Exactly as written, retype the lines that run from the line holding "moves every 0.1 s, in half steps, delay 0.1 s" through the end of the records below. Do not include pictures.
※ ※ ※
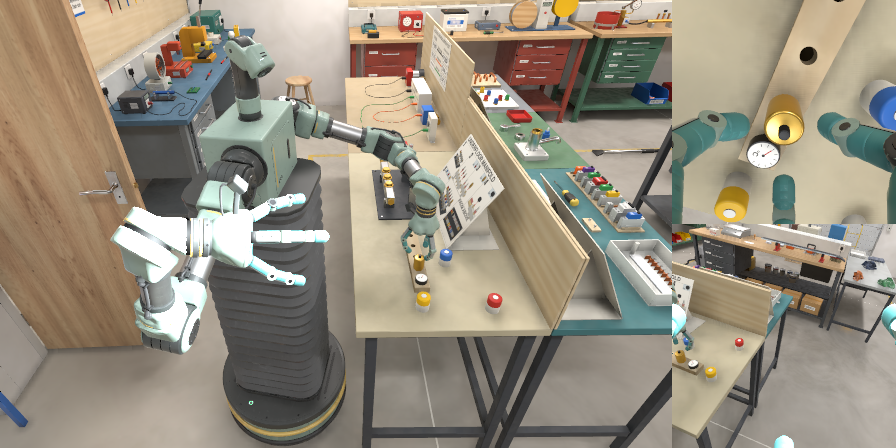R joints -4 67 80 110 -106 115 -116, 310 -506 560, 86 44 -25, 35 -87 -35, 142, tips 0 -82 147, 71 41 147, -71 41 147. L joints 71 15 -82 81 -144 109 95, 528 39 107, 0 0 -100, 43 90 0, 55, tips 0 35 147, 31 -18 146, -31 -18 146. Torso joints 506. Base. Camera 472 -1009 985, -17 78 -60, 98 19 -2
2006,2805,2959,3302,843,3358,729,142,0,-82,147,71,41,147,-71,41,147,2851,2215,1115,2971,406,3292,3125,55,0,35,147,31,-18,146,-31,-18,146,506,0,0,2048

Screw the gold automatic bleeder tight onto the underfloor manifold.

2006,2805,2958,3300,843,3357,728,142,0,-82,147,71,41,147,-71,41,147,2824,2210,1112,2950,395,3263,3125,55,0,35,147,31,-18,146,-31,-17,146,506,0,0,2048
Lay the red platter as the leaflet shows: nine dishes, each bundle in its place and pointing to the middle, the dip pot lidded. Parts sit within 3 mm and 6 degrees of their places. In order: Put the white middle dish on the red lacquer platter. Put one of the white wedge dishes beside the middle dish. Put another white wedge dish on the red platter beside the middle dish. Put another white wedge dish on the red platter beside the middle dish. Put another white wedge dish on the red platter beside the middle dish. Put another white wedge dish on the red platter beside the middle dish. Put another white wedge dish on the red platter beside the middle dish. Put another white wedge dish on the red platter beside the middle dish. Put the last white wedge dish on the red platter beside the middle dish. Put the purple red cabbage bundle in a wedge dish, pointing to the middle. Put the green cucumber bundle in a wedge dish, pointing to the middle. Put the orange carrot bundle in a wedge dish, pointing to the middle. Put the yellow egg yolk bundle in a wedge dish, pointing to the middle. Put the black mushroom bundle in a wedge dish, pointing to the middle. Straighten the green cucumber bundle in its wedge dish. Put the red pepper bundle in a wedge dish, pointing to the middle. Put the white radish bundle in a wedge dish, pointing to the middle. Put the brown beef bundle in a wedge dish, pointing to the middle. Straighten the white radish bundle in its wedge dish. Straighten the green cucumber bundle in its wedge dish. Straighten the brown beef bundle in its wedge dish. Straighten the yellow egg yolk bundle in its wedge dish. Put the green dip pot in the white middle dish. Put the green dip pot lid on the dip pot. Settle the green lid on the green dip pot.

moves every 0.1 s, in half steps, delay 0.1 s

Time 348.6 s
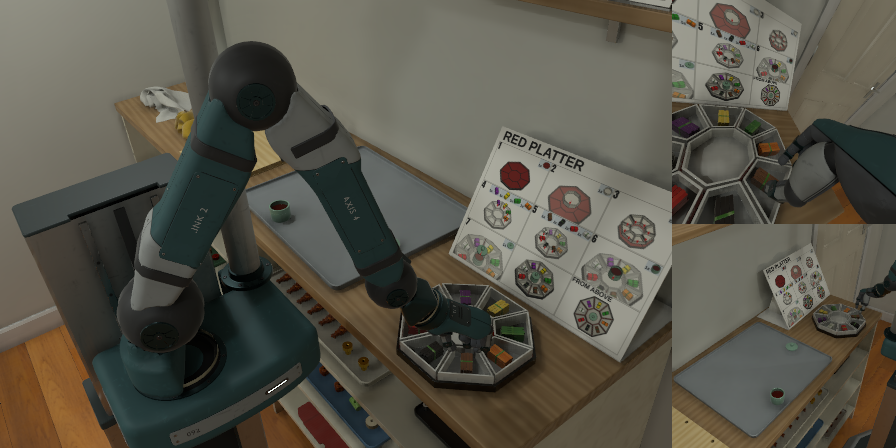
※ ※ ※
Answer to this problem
moves every 0.1 s, in half steps, delay 0.1 s

Time 348.6 s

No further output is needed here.